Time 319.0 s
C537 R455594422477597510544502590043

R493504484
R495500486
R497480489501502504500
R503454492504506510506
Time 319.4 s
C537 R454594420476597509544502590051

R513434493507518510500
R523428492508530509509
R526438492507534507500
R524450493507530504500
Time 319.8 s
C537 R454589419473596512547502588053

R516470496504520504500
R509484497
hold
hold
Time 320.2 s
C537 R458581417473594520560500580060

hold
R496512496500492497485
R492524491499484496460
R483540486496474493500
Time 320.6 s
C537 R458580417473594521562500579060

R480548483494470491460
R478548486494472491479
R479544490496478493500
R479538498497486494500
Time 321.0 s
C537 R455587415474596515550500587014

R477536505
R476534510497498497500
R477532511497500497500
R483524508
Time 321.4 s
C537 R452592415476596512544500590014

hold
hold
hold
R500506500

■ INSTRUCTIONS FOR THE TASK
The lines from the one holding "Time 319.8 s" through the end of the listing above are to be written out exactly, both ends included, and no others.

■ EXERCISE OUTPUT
Time 319.8 s
C537 R454589419473596512547502588053

R516470496504520504500
R509484497
hold
hold
Time 320.2 s
C537 R458581417473594520560500580060

hold
R496512496500492497485
R492524491499484496460
R483540486496474493500
Time 320.6 s
C537 R458580417473594521562500579060

R480548483494470491460
R478548486494472491479
R479544490496478493500
R479538498497486494500
Time 321.0 s
C537 R455587415474596515550500587014

R477536505
R476534510497498497500
R477532511497500497500
R483524508
Time 321.4 s
C537 R452592415476596512544500590014

hold
hold
hold
R500506500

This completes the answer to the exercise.